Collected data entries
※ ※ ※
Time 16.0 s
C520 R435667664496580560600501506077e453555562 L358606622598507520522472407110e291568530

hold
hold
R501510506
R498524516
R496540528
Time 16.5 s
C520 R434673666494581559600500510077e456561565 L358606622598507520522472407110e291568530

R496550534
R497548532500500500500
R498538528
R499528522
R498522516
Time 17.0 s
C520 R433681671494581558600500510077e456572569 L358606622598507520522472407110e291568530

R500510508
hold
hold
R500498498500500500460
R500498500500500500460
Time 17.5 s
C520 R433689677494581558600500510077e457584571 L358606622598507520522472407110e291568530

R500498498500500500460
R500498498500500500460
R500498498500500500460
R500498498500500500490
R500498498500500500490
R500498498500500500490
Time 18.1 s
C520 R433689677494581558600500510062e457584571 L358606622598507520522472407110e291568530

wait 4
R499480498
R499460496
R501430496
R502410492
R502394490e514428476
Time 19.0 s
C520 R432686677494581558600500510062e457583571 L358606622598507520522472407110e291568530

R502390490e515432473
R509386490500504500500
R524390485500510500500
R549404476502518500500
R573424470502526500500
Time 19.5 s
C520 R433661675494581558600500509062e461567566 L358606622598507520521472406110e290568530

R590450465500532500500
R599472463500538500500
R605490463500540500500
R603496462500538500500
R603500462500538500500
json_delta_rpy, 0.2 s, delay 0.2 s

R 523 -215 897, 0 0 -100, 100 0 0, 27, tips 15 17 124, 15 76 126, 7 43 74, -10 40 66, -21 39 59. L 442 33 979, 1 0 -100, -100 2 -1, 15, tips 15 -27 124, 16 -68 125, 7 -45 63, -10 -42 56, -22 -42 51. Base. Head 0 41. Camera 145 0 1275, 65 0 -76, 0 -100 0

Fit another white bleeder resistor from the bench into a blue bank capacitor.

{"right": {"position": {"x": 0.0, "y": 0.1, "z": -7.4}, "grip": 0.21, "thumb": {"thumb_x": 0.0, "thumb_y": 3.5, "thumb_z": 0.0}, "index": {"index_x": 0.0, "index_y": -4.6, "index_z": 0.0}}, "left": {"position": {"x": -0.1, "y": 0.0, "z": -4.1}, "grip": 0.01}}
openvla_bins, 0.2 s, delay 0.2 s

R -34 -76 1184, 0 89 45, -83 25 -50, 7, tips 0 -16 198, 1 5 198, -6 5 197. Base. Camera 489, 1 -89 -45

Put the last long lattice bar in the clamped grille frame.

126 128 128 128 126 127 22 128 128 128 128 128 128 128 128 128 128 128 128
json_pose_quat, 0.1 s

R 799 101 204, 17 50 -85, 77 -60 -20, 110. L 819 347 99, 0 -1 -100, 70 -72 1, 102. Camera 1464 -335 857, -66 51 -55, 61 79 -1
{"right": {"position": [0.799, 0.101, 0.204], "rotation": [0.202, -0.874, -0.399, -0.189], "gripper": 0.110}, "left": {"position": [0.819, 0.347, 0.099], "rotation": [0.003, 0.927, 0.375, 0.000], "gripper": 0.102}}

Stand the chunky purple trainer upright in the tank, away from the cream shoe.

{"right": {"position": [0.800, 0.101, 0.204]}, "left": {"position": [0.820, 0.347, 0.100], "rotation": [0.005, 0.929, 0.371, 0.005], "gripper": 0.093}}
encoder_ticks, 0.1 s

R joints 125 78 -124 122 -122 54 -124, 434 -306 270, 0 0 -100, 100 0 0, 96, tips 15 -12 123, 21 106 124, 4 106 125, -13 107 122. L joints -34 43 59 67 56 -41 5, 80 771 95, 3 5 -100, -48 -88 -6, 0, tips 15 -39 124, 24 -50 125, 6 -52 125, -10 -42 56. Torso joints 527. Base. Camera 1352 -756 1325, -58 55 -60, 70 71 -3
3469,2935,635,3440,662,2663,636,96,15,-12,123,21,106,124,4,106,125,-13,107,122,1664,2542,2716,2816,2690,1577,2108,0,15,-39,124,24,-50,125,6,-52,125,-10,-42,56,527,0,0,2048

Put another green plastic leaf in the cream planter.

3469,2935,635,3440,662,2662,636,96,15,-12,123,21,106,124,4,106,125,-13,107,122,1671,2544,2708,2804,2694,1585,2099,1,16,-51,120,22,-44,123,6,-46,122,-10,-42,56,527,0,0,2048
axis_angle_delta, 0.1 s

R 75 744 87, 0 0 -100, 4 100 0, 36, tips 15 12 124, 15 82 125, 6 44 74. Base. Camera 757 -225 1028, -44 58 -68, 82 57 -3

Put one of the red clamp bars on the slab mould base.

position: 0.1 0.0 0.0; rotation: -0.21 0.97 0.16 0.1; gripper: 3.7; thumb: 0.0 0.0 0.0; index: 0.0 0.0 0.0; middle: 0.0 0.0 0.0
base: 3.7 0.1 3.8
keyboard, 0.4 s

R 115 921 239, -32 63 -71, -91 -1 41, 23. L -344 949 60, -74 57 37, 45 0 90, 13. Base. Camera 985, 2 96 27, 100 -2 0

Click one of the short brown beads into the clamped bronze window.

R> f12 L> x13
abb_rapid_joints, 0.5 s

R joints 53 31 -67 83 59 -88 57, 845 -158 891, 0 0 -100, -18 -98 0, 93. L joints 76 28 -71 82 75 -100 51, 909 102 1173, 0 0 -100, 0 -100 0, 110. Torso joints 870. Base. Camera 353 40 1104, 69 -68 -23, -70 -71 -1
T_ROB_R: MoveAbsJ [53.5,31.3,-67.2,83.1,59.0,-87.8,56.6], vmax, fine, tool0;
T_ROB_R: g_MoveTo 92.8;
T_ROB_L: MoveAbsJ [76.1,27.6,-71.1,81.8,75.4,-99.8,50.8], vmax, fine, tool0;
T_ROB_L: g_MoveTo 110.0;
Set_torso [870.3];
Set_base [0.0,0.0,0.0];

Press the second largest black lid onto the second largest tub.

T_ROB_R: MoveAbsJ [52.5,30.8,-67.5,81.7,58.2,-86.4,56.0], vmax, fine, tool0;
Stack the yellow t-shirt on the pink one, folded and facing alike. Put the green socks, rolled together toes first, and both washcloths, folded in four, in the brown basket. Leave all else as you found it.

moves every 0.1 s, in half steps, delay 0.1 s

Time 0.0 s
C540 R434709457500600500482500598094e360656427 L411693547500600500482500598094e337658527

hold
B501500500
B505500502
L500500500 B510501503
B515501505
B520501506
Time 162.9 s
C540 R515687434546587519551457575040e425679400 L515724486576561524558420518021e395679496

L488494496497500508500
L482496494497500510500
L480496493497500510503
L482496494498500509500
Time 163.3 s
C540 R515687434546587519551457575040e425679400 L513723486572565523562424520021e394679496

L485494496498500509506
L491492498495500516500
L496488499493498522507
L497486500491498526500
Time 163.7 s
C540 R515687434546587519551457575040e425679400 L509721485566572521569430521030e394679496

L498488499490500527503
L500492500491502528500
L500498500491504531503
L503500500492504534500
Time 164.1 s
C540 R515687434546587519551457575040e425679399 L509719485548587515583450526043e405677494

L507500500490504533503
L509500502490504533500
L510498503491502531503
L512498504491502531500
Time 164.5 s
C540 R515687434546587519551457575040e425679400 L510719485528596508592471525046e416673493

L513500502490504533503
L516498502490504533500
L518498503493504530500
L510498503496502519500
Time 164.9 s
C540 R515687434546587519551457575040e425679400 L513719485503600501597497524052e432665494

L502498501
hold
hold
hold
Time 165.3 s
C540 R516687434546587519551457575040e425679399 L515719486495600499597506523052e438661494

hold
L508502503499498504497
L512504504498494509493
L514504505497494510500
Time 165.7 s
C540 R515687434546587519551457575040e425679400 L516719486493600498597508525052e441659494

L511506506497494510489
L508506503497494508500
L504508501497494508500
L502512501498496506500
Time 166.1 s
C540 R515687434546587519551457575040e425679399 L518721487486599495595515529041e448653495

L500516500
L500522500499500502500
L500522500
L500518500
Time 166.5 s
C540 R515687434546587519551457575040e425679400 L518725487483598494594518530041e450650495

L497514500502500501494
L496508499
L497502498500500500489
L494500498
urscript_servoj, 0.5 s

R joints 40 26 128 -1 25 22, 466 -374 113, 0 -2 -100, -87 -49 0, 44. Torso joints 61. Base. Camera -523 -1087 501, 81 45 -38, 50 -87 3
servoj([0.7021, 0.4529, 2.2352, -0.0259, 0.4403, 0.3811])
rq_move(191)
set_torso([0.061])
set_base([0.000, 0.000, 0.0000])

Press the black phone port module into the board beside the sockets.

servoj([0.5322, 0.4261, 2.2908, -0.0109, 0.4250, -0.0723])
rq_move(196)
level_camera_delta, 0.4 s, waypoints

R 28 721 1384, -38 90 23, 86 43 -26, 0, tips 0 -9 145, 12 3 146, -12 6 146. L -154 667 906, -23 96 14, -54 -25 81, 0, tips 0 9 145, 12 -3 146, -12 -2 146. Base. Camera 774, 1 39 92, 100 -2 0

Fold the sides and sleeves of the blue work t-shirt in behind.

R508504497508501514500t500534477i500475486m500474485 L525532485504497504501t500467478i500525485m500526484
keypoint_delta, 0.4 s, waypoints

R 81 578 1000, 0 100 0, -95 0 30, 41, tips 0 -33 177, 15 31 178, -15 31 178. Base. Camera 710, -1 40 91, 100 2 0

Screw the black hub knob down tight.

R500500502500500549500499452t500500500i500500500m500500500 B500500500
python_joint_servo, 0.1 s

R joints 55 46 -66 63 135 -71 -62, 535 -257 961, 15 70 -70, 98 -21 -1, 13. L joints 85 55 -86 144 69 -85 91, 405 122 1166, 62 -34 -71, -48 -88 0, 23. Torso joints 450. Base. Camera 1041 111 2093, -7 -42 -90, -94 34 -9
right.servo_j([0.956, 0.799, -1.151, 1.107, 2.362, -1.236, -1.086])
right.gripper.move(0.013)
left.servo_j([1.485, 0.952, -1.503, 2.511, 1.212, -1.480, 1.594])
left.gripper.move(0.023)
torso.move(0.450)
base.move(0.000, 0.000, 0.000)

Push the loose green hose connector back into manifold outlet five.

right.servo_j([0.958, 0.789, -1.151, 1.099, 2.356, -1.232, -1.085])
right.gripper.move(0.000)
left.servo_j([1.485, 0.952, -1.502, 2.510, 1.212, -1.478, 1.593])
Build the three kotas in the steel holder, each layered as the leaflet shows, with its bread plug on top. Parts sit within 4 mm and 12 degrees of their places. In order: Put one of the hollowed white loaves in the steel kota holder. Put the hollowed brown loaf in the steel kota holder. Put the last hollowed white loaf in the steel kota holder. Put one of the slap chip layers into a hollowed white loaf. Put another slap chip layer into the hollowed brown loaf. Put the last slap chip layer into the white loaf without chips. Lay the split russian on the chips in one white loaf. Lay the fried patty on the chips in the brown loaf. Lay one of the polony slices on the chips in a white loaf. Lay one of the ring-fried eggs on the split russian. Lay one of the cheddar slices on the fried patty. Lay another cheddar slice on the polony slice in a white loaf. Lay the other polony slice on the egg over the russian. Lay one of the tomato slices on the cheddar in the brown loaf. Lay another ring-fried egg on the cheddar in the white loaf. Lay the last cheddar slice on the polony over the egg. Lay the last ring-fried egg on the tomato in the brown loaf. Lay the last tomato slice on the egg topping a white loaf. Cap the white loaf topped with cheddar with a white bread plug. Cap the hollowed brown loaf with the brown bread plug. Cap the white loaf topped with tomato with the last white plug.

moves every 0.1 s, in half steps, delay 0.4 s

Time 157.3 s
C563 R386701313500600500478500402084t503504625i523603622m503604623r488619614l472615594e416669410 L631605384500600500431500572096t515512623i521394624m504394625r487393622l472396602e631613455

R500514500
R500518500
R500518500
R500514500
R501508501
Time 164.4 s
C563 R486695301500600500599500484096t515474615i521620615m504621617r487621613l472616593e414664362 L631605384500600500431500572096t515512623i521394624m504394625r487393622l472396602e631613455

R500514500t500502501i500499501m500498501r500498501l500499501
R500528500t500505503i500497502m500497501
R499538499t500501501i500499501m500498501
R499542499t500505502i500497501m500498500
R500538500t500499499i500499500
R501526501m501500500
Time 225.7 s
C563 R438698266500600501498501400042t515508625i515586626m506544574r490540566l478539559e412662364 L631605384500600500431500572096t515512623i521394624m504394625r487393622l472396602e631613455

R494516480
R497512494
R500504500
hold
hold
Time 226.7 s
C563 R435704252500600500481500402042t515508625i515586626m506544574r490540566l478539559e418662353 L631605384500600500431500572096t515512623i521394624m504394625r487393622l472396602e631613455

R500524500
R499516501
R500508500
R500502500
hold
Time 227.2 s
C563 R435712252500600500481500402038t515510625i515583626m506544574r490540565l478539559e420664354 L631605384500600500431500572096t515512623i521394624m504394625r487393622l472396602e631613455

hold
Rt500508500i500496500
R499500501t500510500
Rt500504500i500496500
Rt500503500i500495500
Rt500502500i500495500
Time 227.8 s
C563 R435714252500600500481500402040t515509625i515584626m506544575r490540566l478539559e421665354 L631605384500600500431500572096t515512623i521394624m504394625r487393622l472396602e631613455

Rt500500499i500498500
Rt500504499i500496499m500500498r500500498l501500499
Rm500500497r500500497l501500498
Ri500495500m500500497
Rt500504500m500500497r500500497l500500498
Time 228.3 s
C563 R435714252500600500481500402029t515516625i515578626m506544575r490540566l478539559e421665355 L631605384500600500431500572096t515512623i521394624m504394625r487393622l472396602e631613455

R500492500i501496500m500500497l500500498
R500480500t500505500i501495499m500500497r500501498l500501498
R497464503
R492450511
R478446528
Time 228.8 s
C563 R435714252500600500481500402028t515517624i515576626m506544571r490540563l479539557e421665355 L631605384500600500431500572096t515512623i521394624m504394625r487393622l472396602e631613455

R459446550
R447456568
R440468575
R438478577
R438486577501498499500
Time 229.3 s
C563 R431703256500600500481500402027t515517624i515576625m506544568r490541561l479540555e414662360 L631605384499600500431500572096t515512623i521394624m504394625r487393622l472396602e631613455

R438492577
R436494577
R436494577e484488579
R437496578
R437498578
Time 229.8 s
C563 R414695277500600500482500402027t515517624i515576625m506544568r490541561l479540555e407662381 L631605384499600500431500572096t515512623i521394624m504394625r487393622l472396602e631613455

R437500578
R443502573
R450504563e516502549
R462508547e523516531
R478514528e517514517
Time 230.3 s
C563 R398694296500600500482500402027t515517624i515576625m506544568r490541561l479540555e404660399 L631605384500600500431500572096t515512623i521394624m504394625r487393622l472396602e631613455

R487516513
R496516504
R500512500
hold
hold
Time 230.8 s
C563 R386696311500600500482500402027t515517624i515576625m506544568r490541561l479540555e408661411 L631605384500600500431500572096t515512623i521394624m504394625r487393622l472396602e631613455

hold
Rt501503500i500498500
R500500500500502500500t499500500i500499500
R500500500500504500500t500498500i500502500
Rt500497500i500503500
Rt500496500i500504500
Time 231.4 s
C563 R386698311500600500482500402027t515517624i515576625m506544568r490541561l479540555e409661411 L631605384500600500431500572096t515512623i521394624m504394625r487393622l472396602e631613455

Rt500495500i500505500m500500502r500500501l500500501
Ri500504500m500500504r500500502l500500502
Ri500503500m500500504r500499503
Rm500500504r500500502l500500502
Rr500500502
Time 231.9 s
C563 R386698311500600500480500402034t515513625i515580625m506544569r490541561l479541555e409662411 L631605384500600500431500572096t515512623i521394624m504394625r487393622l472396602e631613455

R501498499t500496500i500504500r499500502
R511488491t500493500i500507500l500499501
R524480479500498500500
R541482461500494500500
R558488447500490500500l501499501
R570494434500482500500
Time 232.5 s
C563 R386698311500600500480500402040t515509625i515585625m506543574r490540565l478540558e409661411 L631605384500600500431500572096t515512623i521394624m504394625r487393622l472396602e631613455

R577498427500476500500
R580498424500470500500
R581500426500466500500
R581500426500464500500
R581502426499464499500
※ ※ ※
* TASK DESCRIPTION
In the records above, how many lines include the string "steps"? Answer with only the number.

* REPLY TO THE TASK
2